Recensione: Resto qui, di Marco Balzano

| Resto qui, di Marco Balzano. Einaudi, € 18, pp. 192 |

La punta di un campanile che sbuca da un lago, lo scatto bellissimo di una sorta di miraggio: ma non si giudica un libro dalla copertina, o così dice il proverbio. Alla prima impressione, scorcio triste e meraviglioso che un giorno vorrei vivamente vedere di persona, aggiungi anche la fascetta promozionale dei romanzi finalisti al premio Strega: riconoscimento che di solito intimorirebbe un po', vero, con il sentore di autorialità e pesantezza che porta con sé, ma che questa volta eppure sembrava sin da subito fare positivamente eccezione. Resto qui ha l'aspetto giusto, le giuste menzioni e soprattutto, a una seconda occhiata, la giusta trama. È un romanzo giusto, giustissimo – questo l'aggettivo chiave –, ma quanto destinato a restare nel cuore del lettore come promesso dal titolo? Siamo a Curon, provincia di Bolzano: terra di confine e di lingua tedesca divisa tra l'Italia, la Germania e la Svizzera; fra le camicie nere e i nazisti. Un paese per vecchi. Se nati lì nei primi del Novecento, si vive una doppia lotta, una doppia fuga: da un lato l'indecisione grande sul male minore da scegliere – lasciarsi guidare da Hitler o forse dal Duce? –, con la Seconda guerra mondiale che bussa alle porte a tempo di marcia. Dall'altra, invece, la drammatica notizia della costruzione di una diga che seppellirà sotto venti metri d'acqua due moderne Pompei ed Ercolano. Quelle le montagne, quelli i pericoli, quelle le questioni di vita o di morte di Trina: all'inizio adolescente, poi moglie, che a una prima battuta rifiuta il destino di angelo del focolare, il lavoro in bottega, la compagnia degli uomini, e studia per diventare maestra prima che a Curon venga imposto l'obbligo dell'italiano – una lingua esotica, pericolosa –, con il tedesco relegato invece a lezioni clandestine per non dimenticare le proprie origini.
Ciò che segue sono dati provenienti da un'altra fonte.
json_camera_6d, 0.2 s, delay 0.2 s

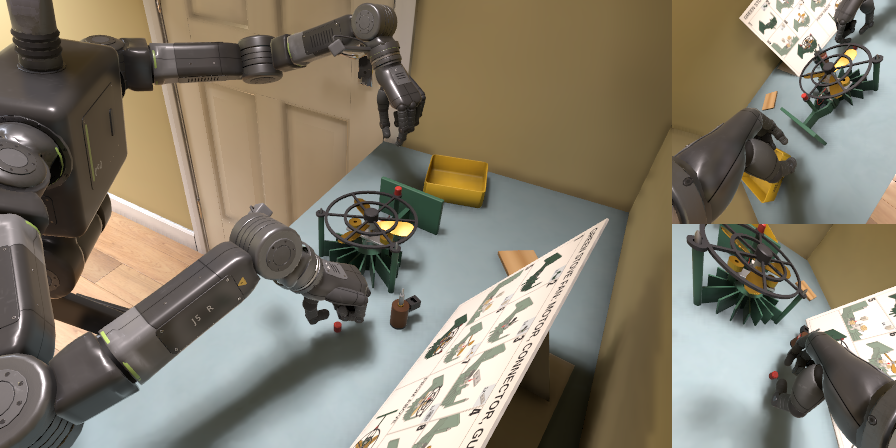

Infine compagna di Erich, madre di Michael e Marica, che nel congedarsi da noi stringe al seno come può i cocci di una famiglia disintegrata per sempre. Non mancano le lotte tra vicini di casa, l'immobilismo generato dalla neve che cade, i moti di scetticismo verso lo Stato e Dio. Conquista dalle prime pagine, invece, una protagonista stoica e appassionata, condannata purtroppo a una solitudine siderale: una Jo March di campagna, che ha tanto della forza dei personaggi femminili di Michela Murgia e Donatella Pietrantonio.

Io invece credevo che il sapere più grande, specie per una donna, fossero le parole. Fatti, storie, fantasie, ciò che contava era averne fame e tenersele strette per quando la vita si complicava o si faceva spoglia. Credevo che mi potessero salvare, le parole.

Marco Balzano, scoperto qui, piace e commuove. Ha tutte le carte giuste per funzionare, e senza cattive sorprese funziona, galeotti uno spunto dall'impatto immediato e uno stile per fortuna sempre all'altezza. Potrei dire che è furbo, che è perfettino. Potrei dire che questa lettera aperta indirizzata a una figlia irraggiungibile – Marica: assente ma presente, incarnazione di un egoismo infantile che me l'ha presto resa presto detestabile – ricordi troppo altri romanzi, perfino La madre di Eva, presente nella stessa acclamata dozzina. Potrei dire che, dopo la complessità della prima parte, a poco serva lo stillicidio dei capitoli conclusivi, con battaglie vane e quei paesi dal destino già segnato in partenza. Tutto verissimo, sì, ma Resto qui gioca con sentimento e saggezza le sue carte scoperte. Emozionando con una storia di ordinaria resilienza, in cui una memorabile mamma coraggio si fa portabandiera di tutta una cultura sepolta e di ciascun genitore lasciato indietro dall'ingratitudine del sangue del suo sangue. Istruendoci sui torti e le prepotenze che i libri di scuola saltano a pie' pari. Dando alla resistenza un significato alternativo e il volto umano di un Beppe Fenoglio. Non servirà però farsi crescere le branchie, no. La lettura infatti è di quelle affatto accidentate, semplici e scorrevoli, che non troppo fanno dispiacere per la mancata vittoria – a chi piace in fondo vincere facile? Risulta scontato ma bello, tuttavia, andare alla deriva con Balzano. Tornano a galla allora i ricordi dolce-amari, il senso di ingiustizia profondissimo, le voci fantasma dei sopravvissuti all'abisso.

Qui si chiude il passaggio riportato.